Configure HTTP Latency as the Scaling Metric for an App Through Apps Manager

To configure Autoscaler to use HTTP latency as the scaling metric for an app through Apps Manager:

  1. Log in to Apps Manager. For more information, see Logging In to Apps Manager.

  2. Select the org that contains the space in which the app you want to scale is deployed.

  3. Select the space in which the app you want to scale is deployed.

  4. Under Under Processes and Instances, click Manage Autoscaling. The Manage Autoscaling window appears.

  5. Next to Scaling Rules, click Edit. The Edit Scaling Rules window appears.

  6. Click Add rule. The Select type dropdown appears.

  7. From the Select type dropdown, select HTTP Latency. More configuration fields appear below.

  8. For Scale down if less than, enter in milliseconds the minimum HTTP latency threshold you want to configure. If the average latency of HTTP requests falls below this number, Autoscaler scales the number of app instances down.

  9. For Scale up if more than, enter in milliseconds the maximum HTTP latency threshold you want to configure. If the average latency of HTTP requests rises above this number, Autoscaler scales the number of app instances up. To avoid excessive cycling, VMware recommends that you configure a maximum threshold that is at least twice the value of the minimum threshold.

  10. Under Percent of traffic to apply, select either 95% or 99%. This configuration setting is the percentile that Autoscaler uses in scaling decisions. Depending on which option you select, Autoscaler ignores HTTP requests that fall outside either the 95th or 99th percentile and averages the latency of the remaining 95% or 99% of HTTP requests.

  11. Click Save.

Reviewing Autoscaling Events for Changes in HTTP Latency

When Autoscaler scales the number of app instances up after the HTTP latency metric increases above the maximum HTTP latency threshold, Autoscaler records an autoscaling event.

You can monitor the autoscaling events that Autoscaler records for changes in HTTP latency in the following ways:

Review Autoscaling Events for Changes in HTTP Latency Through the cf CLI

To review the autoscaling events that Autoscaler records for changes in HTTP latency through the cf CLI:

  1. In a terminal window, run:

    cf autoscaling-events APP-NAME
    

    Where APP-NAME is the name of the app for which you want to review autoscaling events.

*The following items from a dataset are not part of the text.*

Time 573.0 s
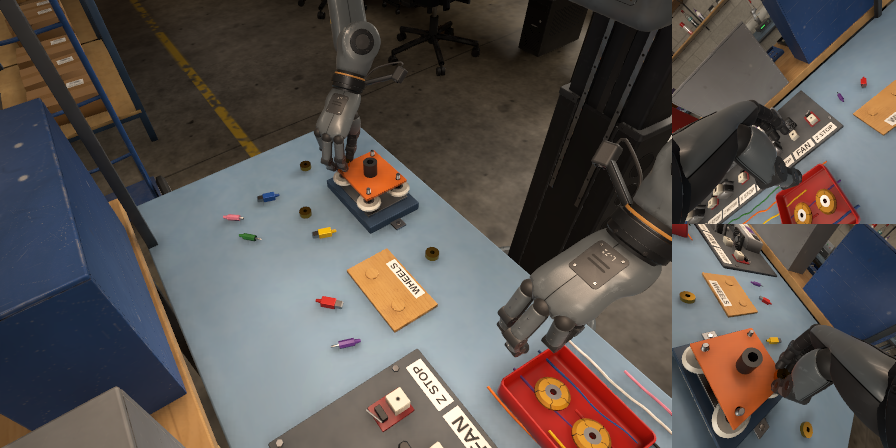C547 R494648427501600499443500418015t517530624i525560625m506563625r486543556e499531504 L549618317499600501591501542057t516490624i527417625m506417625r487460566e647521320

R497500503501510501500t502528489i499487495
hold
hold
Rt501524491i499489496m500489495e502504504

    If Autoscaler has scaled the number of app instances up due to increases in the HTTP latency metric, the above command returns output that contains autoscaling events similar to the following example:

    Time                   Description
    2022-05-23T21:47:45Z   Scaled up from 10 to 11 instances. Current HTTP Latency of 1010.96ms is above upper threshold of 250.00ms.
    

Review Autoscaling Events for Changes in HTTP Latency Through Apps Manager

To review the autoscaling events that Autoscaler records for changes in HTTP latency through Apps Manager:

  1. Log in to Apps Manager. For more information, see Logging In to Apps Manager.

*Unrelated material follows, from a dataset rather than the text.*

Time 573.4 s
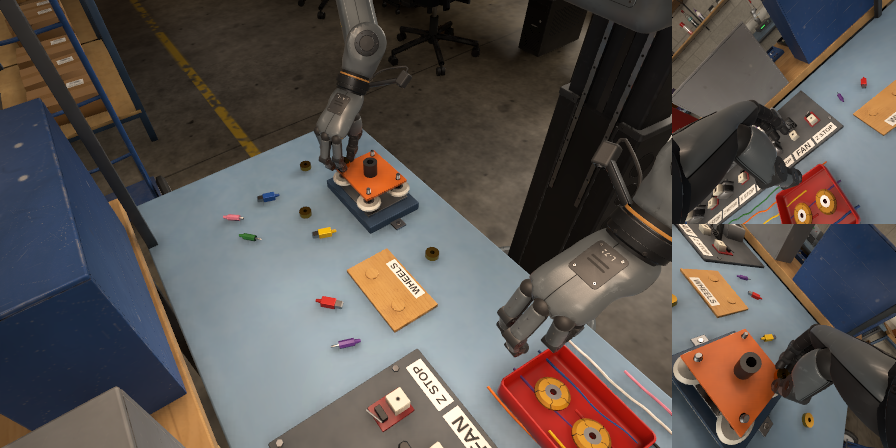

  2. Select the org that contains the space in which the app you want to scale is deployed.

  3. Select the space in which the app you want to scale is deployed.

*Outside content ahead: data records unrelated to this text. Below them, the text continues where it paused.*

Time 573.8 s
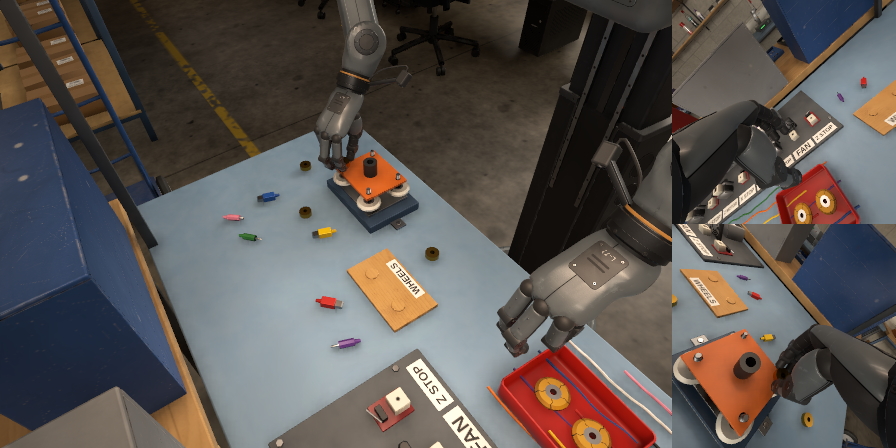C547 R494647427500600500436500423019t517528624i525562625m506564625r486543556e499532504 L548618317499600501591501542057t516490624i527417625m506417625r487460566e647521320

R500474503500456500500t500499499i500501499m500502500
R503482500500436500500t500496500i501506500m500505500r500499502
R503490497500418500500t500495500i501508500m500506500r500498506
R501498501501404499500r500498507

  4. Under Under Processes and Instances, click Manage Autoscaling.

  5. Under Event History, click View More. A list of autoscaling events appears. If Autoscaler has scaled the number of app instances up due to increases in the HTTP latency metric, the list of autoscaling events includes events similar to the following example:

    Scaled up from 10 to 11 instances. Current HTTP Latency of 1010.96ms is above upper threshold of 250.00ms.
    

Special Considerations for Using HTTP Latency as a Scaling Metric

This section describes use cases that may complicate or prevent you from configuring HTTP latency as the scaling metric for an app. For more information, see the sections below:

Multiple Endpoints

In an app that exposes multiple endpoints, the value of the HTTP latency metric is the average HTTP latency across all app endpoints. If one or more endpoints process requests at a slower rate than the others, HTTP latency might not be an ideal scaling metric to use. Even a fast endpoint can cause the average HTTP latency to increase if it receives a large number of requests.

External Factors

Components or services that receive data from an app are known as downstream components. If any downstream components respond slowly to requests from an app, they may cause HTTP latency to increase. In this case, scaling the app up does not improve its performance. In fact, scaling the app up might increase HTTP latency, because requests from the additional app instances add a greater burden on the downstream component. The downstream component must be scaled up or improved before scaling the app up can improve its performance.

Other external factors, such as network congestion or database performance, can also cause HTTP latency to increase. In this case, scaling the app does not decrease HTTP latency that results from these external factors.

Container-to-Container Networking

Autoscaler can only use HTTP latency as a scaling metric for apps that receive requests directly through the Gorouter. Autoscaler does not currently support using HTTP latency as a scaling metric for apps that receive requests from other apps through container-to-container (C2C) networking or TCP routers.

If your app relies on back-end HTTP services that apps in your TAS for VMs deployment must access through C2C networking, the Gorouter does not generate HTTP events for those requests. As a result, Autoscaler cannot scale those HTTP services. In order for Autoscaler to scale them, you must either use a different default scaling metric or create a custom scaling metric for them.

Log Cache Eviction

Autoscaler retrieves HTTP metrics from Log Cache, which can hold a maximum of 100,000 envelopes per app by default. If your app receives a large number of HTTP requests or is configured to create very verbose logs, Log Cache might drop some of the timer envelopes that it holds. If Autoscaler can only retrieve some of the total timer envelopes it needs to calculate accurate metrics, then the HTTP latency metric may inaccurately represent the actual HTTP latency of the app or causes of decreased app performance. However, in most cases, the HTTP latency metric still approximates the actual HTTP latency of the app.

For more information, see Log Cache in Operating App Autoscaler.

Infrequent Requests

If an app receives requests infrequently and responds slowly, Autoscaler might continue scaling the app up because there are no other HTTP latency metrics to restore the average. In this case, Autoscaler usually stops scaling the app up after the original request falls outside of the metric collection interval.

For more information about how Autoscaler’s metric collection interval affects its scaling decisions, see How App Autoscaler Decides When to Scale in About App Autoscaler.